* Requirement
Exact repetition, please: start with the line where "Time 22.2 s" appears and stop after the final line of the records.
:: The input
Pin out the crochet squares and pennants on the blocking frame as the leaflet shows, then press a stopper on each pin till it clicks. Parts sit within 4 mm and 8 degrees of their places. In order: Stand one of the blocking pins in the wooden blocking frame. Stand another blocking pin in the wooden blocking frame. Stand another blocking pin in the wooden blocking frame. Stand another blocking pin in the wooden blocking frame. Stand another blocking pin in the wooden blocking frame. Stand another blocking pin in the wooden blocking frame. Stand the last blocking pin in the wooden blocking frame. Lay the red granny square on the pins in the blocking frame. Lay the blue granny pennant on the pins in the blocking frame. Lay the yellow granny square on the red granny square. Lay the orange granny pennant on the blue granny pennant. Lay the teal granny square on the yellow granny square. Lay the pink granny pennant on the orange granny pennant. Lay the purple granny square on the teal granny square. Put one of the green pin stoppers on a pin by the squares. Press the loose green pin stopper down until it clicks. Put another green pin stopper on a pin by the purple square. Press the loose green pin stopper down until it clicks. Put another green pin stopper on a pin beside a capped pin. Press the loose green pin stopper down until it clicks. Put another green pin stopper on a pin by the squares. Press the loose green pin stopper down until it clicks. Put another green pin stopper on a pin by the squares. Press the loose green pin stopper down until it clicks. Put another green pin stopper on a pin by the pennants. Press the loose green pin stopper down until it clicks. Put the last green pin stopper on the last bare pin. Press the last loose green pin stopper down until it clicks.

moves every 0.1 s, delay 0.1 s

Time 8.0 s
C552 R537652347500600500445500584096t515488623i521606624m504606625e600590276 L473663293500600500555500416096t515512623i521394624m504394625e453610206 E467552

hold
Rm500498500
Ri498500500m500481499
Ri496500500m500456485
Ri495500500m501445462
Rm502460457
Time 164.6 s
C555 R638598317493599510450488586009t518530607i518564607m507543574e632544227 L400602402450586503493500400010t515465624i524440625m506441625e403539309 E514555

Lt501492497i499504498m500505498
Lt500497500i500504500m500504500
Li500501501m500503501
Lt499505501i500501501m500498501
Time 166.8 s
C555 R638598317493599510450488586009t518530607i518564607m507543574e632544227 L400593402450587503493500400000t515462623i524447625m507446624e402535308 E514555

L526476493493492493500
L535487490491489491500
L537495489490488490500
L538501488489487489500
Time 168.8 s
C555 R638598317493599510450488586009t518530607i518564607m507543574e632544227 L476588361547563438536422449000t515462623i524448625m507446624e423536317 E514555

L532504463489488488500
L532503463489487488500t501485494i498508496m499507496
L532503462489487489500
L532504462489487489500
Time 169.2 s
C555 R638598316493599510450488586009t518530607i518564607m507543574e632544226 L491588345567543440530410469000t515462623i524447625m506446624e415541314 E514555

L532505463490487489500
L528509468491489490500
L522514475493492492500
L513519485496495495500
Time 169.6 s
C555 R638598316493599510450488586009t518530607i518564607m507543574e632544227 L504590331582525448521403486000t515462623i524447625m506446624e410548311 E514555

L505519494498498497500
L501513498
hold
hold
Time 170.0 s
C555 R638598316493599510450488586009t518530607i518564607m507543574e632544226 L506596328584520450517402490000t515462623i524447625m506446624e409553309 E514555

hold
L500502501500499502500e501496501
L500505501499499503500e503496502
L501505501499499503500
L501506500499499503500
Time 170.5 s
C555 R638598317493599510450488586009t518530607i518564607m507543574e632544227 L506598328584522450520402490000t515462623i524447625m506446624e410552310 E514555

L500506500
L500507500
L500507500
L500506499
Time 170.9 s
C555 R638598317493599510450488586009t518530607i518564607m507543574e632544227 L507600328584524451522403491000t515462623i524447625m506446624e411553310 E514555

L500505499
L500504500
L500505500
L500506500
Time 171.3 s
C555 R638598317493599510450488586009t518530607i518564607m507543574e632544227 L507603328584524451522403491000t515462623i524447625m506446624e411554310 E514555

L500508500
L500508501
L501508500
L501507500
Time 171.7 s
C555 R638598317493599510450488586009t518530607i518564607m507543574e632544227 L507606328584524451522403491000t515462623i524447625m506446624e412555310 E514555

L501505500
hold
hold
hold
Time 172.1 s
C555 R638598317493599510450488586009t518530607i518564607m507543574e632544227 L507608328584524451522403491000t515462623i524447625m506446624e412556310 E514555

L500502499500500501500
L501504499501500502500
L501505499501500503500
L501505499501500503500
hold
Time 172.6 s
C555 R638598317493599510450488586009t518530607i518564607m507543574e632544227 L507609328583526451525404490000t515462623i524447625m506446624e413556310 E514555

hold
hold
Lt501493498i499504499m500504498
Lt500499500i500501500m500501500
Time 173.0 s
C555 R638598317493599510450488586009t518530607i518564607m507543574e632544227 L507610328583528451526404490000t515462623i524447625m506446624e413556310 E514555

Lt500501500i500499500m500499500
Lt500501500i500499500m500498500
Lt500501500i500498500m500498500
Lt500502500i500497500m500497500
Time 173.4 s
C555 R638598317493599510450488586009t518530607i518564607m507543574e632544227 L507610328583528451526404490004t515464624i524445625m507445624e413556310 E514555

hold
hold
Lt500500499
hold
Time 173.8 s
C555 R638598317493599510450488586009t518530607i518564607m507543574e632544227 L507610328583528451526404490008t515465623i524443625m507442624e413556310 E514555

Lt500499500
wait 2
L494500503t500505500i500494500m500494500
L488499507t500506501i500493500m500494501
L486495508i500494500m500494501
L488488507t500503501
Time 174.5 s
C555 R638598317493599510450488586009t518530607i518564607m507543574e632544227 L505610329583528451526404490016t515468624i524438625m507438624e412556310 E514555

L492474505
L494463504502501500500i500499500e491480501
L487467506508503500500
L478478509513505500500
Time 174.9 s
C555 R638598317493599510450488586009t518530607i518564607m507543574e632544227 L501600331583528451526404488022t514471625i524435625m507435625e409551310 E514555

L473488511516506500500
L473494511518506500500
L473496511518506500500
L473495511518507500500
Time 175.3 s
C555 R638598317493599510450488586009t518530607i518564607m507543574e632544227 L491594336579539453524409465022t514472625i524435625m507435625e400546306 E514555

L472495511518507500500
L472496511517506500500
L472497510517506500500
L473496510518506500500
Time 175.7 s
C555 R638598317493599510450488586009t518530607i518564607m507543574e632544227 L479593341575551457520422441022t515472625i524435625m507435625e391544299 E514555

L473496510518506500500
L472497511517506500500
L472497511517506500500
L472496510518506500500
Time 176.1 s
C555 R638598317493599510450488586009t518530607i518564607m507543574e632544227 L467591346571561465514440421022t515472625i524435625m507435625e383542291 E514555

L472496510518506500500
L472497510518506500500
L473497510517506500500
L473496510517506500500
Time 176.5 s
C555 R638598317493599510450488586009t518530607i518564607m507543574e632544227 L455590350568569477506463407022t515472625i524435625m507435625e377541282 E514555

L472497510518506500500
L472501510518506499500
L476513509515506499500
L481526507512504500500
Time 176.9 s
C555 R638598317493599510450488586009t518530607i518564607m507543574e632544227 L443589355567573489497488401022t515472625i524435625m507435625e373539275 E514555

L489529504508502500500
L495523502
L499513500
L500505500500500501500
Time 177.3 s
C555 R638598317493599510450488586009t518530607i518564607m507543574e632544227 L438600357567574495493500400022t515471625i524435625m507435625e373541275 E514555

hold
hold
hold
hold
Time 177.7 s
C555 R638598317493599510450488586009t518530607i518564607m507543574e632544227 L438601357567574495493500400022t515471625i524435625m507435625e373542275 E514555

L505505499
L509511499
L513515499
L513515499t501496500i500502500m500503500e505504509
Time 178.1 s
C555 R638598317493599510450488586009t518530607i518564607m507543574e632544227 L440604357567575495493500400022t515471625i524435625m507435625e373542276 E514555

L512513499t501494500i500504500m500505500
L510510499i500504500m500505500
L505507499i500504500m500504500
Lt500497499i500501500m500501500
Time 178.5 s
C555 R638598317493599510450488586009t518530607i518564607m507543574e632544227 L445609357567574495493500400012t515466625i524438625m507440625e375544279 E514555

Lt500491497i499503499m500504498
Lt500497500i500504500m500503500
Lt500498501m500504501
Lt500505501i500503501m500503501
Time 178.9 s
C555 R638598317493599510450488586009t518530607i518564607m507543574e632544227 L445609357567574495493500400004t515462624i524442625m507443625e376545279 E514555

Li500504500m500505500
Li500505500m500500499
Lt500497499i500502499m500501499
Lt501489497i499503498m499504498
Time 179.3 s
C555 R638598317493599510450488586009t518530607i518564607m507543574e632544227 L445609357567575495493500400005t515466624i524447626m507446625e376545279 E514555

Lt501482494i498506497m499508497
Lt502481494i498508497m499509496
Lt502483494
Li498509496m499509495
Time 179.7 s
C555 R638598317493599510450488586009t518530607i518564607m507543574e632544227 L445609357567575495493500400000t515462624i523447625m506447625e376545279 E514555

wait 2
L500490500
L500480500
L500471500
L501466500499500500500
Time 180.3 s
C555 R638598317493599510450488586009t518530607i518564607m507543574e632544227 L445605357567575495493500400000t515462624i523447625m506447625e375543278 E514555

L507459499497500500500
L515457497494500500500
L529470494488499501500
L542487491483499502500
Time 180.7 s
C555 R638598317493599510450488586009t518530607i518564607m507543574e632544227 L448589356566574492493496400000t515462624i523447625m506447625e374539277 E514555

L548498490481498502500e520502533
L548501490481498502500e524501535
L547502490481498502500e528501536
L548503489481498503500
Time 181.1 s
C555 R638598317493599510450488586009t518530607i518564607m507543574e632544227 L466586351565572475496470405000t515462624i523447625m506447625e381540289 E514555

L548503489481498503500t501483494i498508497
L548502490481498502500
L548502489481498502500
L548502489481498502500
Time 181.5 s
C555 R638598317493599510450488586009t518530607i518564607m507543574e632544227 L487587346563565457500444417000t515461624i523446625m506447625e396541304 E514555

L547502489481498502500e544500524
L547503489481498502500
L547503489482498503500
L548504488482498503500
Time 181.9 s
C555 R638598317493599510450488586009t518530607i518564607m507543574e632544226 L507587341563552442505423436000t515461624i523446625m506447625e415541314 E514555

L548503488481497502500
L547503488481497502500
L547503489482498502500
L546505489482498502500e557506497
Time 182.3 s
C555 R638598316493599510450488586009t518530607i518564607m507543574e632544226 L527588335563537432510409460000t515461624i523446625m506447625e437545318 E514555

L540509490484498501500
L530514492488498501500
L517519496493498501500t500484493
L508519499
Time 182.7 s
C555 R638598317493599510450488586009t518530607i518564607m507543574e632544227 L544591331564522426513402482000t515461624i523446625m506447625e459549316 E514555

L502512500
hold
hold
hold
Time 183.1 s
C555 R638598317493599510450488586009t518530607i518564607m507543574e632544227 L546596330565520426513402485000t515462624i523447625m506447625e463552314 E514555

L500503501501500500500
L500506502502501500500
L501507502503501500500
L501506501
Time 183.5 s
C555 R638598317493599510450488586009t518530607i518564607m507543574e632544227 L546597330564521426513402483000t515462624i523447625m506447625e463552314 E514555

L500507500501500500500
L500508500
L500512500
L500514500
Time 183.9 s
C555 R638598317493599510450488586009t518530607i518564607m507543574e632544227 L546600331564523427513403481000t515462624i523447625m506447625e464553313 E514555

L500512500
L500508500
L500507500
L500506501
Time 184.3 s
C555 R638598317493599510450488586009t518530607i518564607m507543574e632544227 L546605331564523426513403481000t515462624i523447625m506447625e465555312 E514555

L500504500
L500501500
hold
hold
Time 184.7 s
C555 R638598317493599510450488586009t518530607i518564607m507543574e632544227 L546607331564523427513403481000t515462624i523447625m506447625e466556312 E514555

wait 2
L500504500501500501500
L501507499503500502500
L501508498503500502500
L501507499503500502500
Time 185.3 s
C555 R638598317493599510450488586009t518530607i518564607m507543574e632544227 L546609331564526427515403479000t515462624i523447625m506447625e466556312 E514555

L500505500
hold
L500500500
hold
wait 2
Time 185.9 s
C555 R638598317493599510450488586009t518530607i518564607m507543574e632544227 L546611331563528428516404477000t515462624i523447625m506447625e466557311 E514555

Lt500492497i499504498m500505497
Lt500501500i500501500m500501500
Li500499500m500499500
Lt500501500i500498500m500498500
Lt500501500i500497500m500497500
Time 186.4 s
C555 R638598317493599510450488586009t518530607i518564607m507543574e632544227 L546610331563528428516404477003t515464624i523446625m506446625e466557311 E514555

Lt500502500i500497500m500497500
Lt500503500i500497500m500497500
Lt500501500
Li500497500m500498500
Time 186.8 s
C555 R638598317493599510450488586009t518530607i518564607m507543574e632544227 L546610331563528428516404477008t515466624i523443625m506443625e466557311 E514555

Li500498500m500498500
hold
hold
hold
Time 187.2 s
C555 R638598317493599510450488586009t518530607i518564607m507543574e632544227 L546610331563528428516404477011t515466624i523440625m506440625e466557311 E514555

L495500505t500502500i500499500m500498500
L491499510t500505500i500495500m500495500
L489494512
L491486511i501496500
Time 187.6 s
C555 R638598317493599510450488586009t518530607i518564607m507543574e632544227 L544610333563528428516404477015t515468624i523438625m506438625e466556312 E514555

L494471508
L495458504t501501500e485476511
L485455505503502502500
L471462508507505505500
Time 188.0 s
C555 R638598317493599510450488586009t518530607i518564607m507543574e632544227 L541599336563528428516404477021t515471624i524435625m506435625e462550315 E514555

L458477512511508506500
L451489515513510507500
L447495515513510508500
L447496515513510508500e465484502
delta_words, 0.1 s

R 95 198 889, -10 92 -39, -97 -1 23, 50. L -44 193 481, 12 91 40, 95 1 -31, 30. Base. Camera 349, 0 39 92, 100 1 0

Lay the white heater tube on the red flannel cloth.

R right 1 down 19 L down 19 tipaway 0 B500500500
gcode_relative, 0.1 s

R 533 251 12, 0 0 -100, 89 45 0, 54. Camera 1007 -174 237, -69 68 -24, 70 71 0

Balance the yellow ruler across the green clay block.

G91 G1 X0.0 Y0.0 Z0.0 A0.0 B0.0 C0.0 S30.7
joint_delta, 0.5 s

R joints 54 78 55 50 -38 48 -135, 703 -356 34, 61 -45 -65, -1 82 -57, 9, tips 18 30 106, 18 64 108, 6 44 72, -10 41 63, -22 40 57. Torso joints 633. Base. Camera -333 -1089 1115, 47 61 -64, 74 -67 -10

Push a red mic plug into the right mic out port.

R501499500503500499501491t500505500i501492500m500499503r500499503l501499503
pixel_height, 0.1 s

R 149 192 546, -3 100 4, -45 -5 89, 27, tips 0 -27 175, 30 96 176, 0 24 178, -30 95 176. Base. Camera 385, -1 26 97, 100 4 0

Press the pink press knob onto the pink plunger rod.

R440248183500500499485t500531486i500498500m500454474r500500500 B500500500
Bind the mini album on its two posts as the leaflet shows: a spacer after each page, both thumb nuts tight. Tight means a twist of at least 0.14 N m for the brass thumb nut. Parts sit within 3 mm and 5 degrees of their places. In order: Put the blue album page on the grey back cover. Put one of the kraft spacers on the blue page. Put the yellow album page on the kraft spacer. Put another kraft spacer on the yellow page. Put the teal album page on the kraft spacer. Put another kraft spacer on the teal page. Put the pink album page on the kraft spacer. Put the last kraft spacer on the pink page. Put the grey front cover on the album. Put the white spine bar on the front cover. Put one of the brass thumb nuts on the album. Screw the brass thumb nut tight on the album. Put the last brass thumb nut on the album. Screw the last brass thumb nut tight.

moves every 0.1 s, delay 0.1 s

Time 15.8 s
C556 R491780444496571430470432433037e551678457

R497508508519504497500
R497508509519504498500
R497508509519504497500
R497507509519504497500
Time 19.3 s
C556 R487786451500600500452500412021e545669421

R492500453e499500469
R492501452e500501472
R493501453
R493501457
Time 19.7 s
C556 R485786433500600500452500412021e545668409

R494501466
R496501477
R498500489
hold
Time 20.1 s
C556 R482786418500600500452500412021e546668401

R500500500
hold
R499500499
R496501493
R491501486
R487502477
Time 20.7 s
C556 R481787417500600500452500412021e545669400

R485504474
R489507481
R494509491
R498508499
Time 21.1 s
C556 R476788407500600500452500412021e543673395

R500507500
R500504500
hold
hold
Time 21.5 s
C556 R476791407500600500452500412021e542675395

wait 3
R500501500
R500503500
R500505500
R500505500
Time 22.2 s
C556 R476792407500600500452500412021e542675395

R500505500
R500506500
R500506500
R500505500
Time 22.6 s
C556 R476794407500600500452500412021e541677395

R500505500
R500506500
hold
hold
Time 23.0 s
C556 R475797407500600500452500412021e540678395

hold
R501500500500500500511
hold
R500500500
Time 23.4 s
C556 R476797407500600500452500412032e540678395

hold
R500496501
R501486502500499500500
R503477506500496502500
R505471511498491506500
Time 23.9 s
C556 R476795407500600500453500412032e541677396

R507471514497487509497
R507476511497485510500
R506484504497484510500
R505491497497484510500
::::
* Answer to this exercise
Time 22.2 s
C556 R476792407500600500452500412021e542675395

R500505500
R500506500
R500506500
R500505500
Time 22.6 s
C556 R476794407500600500452500412021e541677395

R500505500
R500506500
hold
hold
Time 23.0 s
C556 R475797407500600500452500412021e540678395

hold
R501500500500500500511
hold
R500500500
Time 23.4 s
C556 R476797407500600500452500412032e540678395

hold
R500496501
R501486502500499500500
R503477506500496502500
R505471511498491506500
Time 23.9 s
C556 R476795407500600500453500412032e541677396

R507471514497487509497
R507476511497485510500
R506484504497484510500
R505491497497484510500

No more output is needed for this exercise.